The converted Song/SFX data is similar to the tracker data. Each Channel has an Order array which has an array of pointers to Patterns in the order they're to be played back.
A Pattern for a Channel is an array of bytes which map to commands. The end of a line is signified by a byte with bit 7 set, so anything >= 0x80 (LINE_WAIT). When this is reached it stops processing the channel's commands and waits for a variable number of Lines before processing begins again, with the number of lines to wait defined by the lower 7 bits. A list of commands in the pattern might look like:
INSTRUMENT_CHANGE, 3, ARPEGGIO, 87, NOTE_ON, 15, (LINE_END | 15), NOTE_OFF
Which would mean change the channel's instrument to 3, start an arpeggio that goes [0, 5, 7] (87 == 0x57), start playing note number 15, stop processing this line and wait for 15 lines, then stop playing the note.

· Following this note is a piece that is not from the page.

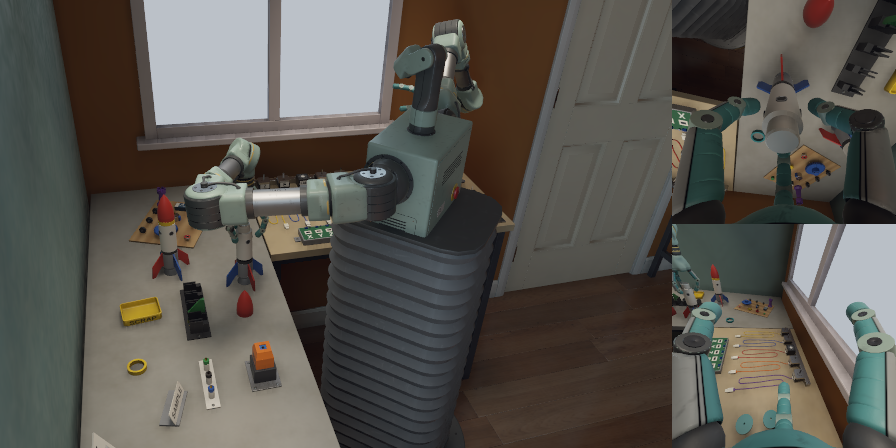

// sets banjo_fm_unit_present to 1 if an fm unit is installed, 0 otherwise
// sets banjo_game_gear_mode to 1 if it's detected that wer're running on a game gear in game gear mode, 0 otherwise
void banjo_check_hardware(void);
// initialise banjo for the given mode
void banjo_init(unsigned char mode);
// Queues ON:
// handle song/sfx queues and update playing song/sfx
// this will change the bank for slot 2 (i.e. 0x8000 to 0xbfff (writes to mapper at 0xffff))
void banjo_update(void);
// queue song/sfx to be played back starting on next banjo_update
void banjo_queue_song(unsigned char song);
void banjo_queue_sfx(unsigned char sfx);
// set the loop mode for the song/sfx
// by default songs loop, but sfx don't
void banjo_queue_song_loop_mode(unsigned char loop);
void banjo_queue_sfx_loop_mode(unsigned char loop);
// set up pointers to the song and sfx tables
void banjo_set_song_table(const song_t *song_table_ptr);
void banjo_set_sfx_table(const song_t *sfx_table_ptr);
// Queues OFF:
// start playing song/sfx
// change to the song/sfx's bank before calling this
void banjo_play_song(const song_data_t *song_ptr, unsigned char loop_mode);
void banjo_play_sfx(const song_data_t *song_ptr, unsigned char loop_mode);
// update song/sfx if one is playing
// change to the song/sfx's bank before calling this
void banjo_update_song(void);
void banjo_update_sfx(void);
// Queues both ON and OFF:
// stop the currently playing song/sfx
void banjo_song_stop(void);
void banjo_sfx_stop(void);
// resume playback of a stopped song
void banjo_song_resume(void);
// mute the given song channel
void banjo_mute_song_channel(unsigned char chan);
// unmute the given song channel
// when handling your own banking and using opll fm with custom instruments
// change to the song's bank before calling this to properly restore the custom instrument patch
void banjo_unmute_song_channel(unsigned char chan);
// variables
// stores the mode after it's set in banjo_init
extern unsigned char banjo_mode;
// flags whether the FM unit is installed
extern unsigned char banjo_fm_unit_present;
// flags whether we're running on a Game Gear
extern unsigned char banjo_game_gear_mode;
// flags whether we're running on Sega System E
extern unsigned char banjo_system_e;
extern song_data_t song_state;
extern channel_t song_channels[];
extern song_data_t sfx_state;
extern channel_t sfx_channel;